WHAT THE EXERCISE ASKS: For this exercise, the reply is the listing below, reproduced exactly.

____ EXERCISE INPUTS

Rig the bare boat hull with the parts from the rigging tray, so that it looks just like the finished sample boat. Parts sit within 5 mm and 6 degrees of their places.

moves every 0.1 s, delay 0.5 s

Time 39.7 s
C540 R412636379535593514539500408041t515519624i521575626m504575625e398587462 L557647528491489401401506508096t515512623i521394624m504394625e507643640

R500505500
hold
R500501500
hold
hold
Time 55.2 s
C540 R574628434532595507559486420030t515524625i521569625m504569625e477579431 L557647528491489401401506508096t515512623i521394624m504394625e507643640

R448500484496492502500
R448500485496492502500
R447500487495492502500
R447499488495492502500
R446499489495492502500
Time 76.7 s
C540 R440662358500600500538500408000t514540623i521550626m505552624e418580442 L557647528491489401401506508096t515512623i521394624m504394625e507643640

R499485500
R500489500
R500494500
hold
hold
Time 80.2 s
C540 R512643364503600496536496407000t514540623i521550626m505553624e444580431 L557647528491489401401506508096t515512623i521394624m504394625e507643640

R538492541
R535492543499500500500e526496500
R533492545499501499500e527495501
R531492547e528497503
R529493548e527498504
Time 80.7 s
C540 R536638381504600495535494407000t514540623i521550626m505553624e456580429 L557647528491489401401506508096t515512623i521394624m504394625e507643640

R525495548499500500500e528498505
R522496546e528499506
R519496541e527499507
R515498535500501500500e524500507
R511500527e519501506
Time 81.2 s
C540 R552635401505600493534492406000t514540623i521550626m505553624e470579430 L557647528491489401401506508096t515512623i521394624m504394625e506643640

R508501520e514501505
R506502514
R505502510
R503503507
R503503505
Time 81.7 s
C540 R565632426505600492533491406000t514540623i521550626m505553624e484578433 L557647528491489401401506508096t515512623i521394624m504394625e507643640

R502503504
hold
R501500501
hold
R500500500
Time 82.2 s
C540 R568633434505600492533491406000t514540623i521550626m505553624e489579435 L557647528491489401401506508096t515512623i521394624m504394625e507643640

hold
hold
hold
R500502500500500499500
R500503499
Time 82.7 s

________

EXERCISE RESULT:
Rig the bare boat hull with the parts from the rigging tray, so that it looks just like the finished sample boat. Parts sit within 5 mm and 6 degrees of their places.

moves every 0.1 s, delay 0.5 s

Time 39.7 s
C540 R412636379535593514539500408041t515519624i521575626m504575625e398587462 L557647528491489401401506508096t515512623i521394624m504394625e507643640

R500505500
hold
R500501500
hold
hold
Time 55.2 s
C540 R574628434532595507559486420030t515524625i521569625m504569625e477579431 L557647528491489401401506508096t515512623i521394624m504394625e507643640

R448500484496492502500
R448500485496492502500
R447500487495492502500
R447499488495492502500
R446499489495492502500
Time 76.7 s
C540 R440662358500600500538500408000t514540623i521550626m505552624e418580442 L557647528491489401401506508096t515512623i521394624m504394625e507643640

R499485500
R500489500
R500494500
hold
hold
Time 80.2 s
C540 R512643364503600496536496407000t514540623i521550626m505553624e444580431 L557647528491489401401506508096t515512623i521394624m504394625e507643640

R538492541
R535492543499500500500e526496500
R533492545499501499500e527495501
R531492547e528497503
R529493548e527498504
Time 80.7 s
C540 R536638381504600495535494407000t514540623i521550626m505553624e456580429 L557647528491489401401506508096t515512623i521394624m504394625e507643640

R525495548499500500500e528498505
R522496546e528499506
R519496541e527499507
R515498535500501500500e524500507
R511500527e519501506
Time 81.2 s
C540 R552635401505600493534492406000t514540623i521550626m505553624e470579430 L557647528491489401401506508096t515512623i521394624m504394625e506643640

R508501520e514501505
R506502514
R505502510
R503503507
R503503505
Time 81.7 s
C540 R565632426505600492533491406000t514540623i521550626m505553624e484578433 L557647528491489401401506508096t515512623i521394624m504394625e507643640

R502503504
hold
R501500501
hold
R500500500
Time 82.2 s
C540 R568633434505600492533491406000t514540623i521550626m505553624e489579435 L557647528491489401401506508096t515512623i521394624m504394625e507643640

hold
hold
hold
R500502500500500499500
R500503499
Time 82.7 s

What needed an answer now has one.